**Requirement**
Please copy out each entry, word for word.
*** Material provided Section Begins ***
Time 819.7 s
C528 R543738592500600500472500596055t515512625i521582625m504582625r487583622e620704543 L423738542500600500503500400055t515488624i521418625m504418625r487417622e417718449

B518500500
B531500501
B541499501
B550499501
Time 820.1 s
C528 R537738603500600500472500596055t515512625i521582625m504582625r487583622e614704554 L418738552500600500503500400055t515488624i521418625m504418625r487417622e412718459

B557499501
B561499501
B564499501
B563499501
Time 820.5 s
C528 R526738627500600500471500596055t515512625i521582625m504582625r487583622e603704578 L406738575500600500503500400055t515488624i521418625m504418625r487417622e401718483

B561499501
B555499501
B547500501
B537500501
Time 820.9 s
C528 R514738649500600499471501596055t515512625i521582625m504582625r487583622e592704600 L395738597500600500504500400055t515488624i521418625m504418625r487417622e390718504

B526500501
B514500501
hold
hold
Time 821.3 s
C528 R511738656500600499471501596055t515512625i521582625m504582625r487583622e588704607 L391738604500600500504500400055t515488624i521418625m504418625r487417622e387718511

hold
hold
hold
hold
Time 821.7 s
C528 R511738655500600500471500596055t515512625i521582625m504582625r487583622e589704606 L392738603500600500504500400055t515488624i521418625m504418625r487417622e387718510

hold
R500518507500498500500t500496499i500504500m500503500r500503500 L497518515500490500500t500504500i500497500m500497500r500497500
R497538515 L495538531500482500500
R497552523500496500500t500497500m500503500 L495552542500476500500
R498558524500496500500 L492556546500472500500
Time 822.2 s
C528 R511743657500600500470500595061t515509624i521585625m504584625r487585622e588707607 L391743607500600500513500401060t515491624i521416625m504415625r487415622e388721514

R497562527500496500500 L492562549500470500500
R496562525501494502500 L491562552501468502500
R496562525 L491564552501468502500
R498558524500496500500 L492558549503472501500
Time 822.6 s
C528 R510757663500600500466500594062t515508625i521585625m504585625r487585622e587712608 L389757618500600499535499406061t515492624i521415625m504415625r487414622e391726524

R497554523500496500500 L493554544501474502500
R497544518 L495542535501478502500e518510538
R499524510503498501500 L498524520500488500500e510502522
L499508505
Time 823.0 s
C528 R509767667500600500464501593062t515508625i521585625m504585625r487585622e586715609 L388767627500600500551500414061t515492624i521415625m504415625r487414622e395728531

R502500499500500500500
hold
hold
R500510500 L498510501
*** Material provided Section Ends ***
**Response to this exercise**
Time 819.7 s
C528 R543738592500600500472500596055t515512625i521582625m504582625r487583622e620704543 L423738542500600500503500400055t515488624i521418625m504418625r487417622e417718449

B518500500
B531500501
B541499501
B550499501
Time 820.1 s
C528 R537738603500600500472500596055t515512625i521582625m504582625r487583622e614704554 L418738552500600500503500400055t515488624i521418625m504418625r487417622e412718459

B557499501
B561499501
B564499501
B563499501
Time 820.5 s
C528 R526738627500600500471500596055t515512625i521582625m504582625r487583622e603704578 L406738575500600500503500400055t515488624i521418625m504418625r487417622e401718483

B561499501
B555499501
B547500501
B537500501
Time 820.9 s
C528 R514738649500600499471501596055t515512625i521582625m504582625r487583622e592704600 L395738597500600500504500400055t515488624i521418625m504418625r487417622e390718504

B526500501
B514500501
hold
hold
Time 821.3 s
C528 R511738656500600499471501596055t515512625i521582625m504582625r487583622e588704607 L391738604500600500504500400055t515488624i521418625m504418625r487417622e387718511

hold
hold
hold
hold
Time 821.7 s
C528 R511738655500600500471500596055t515512625i521582625m504582625r487583622e589704606 L392738603500600500504500400055t515488624i521418625m504418625r487417622e387718510

hold
R500518507500498500500t500496499i500504500m500503500r500503500 L497518515500490500500t500504500i500497500m500497500r500497500
R497538515 L495538531500482500500
R497552523500496500500t500497500m500503500 L495552542500476500500
R498558524500496500500 L492556546500472500500
Time 822.2 s
C528 R511743657500600500470500595061t515509624i521585625m504584625r487585622e588707607 L391743607500600500513500401060t515491624i521416625m504415625r487415622e388721514

R497562527500496500500 L492562549500470500500
R496562525501494502500 L491562552501468502500
R496562525 L491564552501468502500
R498558524500496500500 L492558549503472501500
Time 822.6 s
C528 R510757663500600500466500594062t515508625i521585625m504585625r487585622e587712608 L389757618500600499535499406061t515492624i521415625m504415625r487414622e391726524

R497554523500496500500 L493554544501474502500
R497544518 L495542535501478502500e518510538
R499524510503498501500 L498524520500488500500e510502522
L499508505
Time 823.0 s
C528 R509767667500600500464501593062t515508625i521585625m504585625r487585622e586715609 L388767627500600500551500414061t515492624i521415625m504415625r487414622e395728531

R502500499500500500500
hold
hold
R500510500 L498510501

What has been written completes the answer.